China today is in a similar quandary. Caps on deposit interest rates allow banks to vacuum up cheap capital and lend it to favored companies; if the government messes with this system, much crockery will be broken. But the status quo is unsustainable. The artificially low returns to savers represent a vast hidden tax on Chinese families, crimping consumption and forcing China to rely unhealthily on investment spending to power growth. And because politics determines who gets the cheap loans that are made possible by capped deposit rates, capital flows to political cronies rather than to the innovators who have the best ideas. The result is a machine for expropriating savers and then squandering the proceeds. Sooner rather than later, China needs a financial system that generates fewer bad loans, makes better use of savings, and frees consumers to become the engine of the nation’s economic growth.
The final American lesson for China concerns the exchange rate. In the postwar era, the United States pegged its currency to gold, much as in recent years China has mostly pegged its currency to the dollar. But in August 1971, as part of his attempt to boost growth, Nixon abandoned the gold link, allowing the dollar to fall precipitously against the currencies of America’s trading partners. China now seems tempted to pursue a cautious version of this strategy, and for similar reasons: Devaluing a currency and thereby boosting exports is seductive. But exchange-rate regimes work best when a currency is either truly fixed to a peg or allowed to float freely; the middle ground is treacherous. If a country begins devaluation but stops short of allowing its currency to reach its natural level, investors will expect the currency’s value to fall further, and will therefore withdraw money from the country. As that happens, their expectations may well become self-fulfilling.
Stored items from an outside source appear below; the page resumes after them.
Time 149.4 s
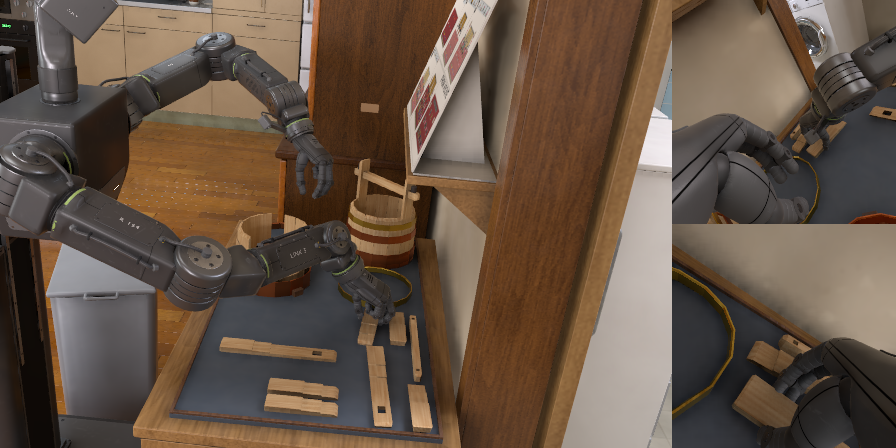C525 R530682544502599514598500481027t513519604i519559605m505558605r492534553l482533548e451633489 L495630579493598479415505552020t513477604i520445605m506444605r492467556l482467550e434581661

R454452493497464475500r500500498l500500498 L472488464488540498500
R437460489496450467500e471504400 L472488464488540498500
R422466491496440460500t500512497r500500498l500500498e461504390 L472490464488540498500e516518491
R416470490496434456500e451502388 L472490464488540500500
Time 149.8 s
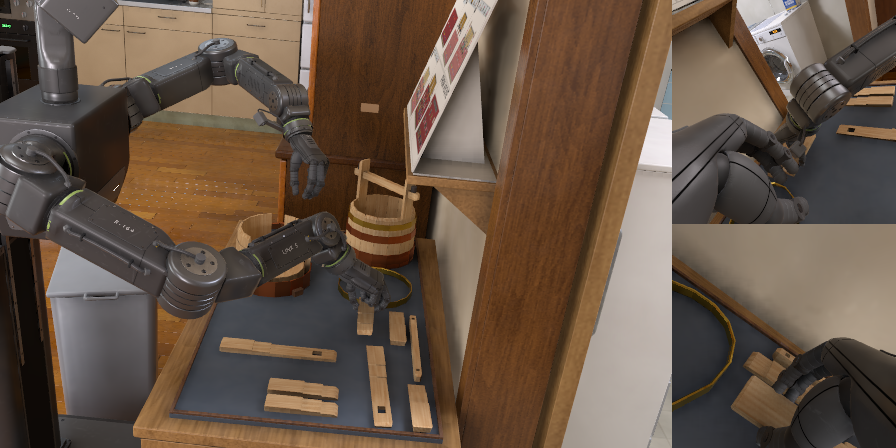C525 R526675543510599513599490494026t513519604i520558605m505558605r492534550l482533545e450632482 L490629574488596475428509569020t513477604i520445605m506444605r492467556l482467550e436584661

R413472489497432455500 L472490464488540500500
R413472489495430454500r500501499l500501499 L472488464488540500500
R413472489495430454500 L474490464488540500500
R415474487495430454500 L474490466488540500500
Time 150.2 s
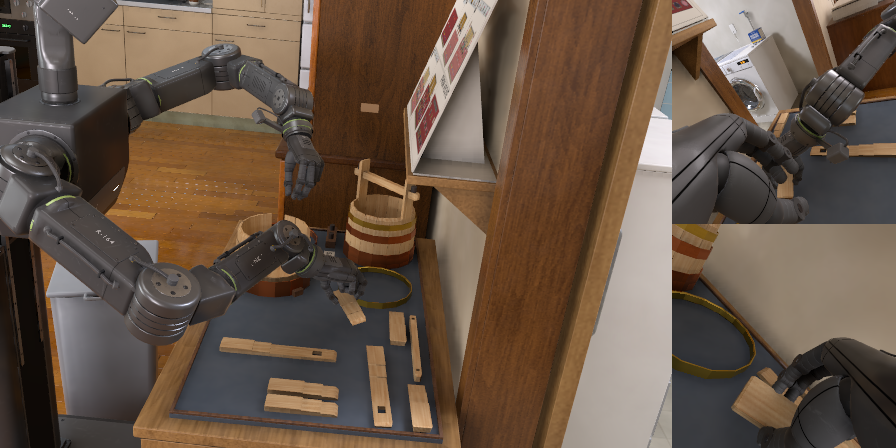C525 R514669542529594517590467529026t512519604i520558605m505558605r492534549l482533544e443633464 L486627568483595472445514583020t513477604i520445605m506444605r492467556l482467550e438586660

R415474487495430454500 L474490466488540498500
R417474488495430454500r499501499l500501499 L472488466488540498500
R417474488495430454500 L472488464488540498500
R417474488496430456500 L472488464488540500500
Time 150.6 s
Nixon thought he could follow devaluation with a new, refixed exchange rate. But his efforts failed embarrassingly, compounding the volatility of the dollar. Likewise, China discovered last summer that a modest depreciation can create expectations of more depreciation, triggering a burst of capital flight. A renewed exodus of money in November suggested that the danger was still present. The currency turmoil in January underscored the point.
Nixon’s setbacks in the 1970s serve to remind Westerners not to judge others too arrogantly. But at the same time, they stand as a warning. When navigating big economic transitions, halfhearted policy adjustments are usually inadequate, and the costs of timidity will be more than just financial. In the U.S. the costs included a decline of public trust in institutions, a spate of national self-questioning, and eventually an embrace of radical remedies: aggressive deregulation, monetarism, deficit-fueling tax cuts. If China cannot navigate its deceleration more deftly, Xi’s successor may one day be reduced to addressing his countrymen about lost national confidence. Perhaps a Chinese magazine will even pose the question “Can Communism Survive?”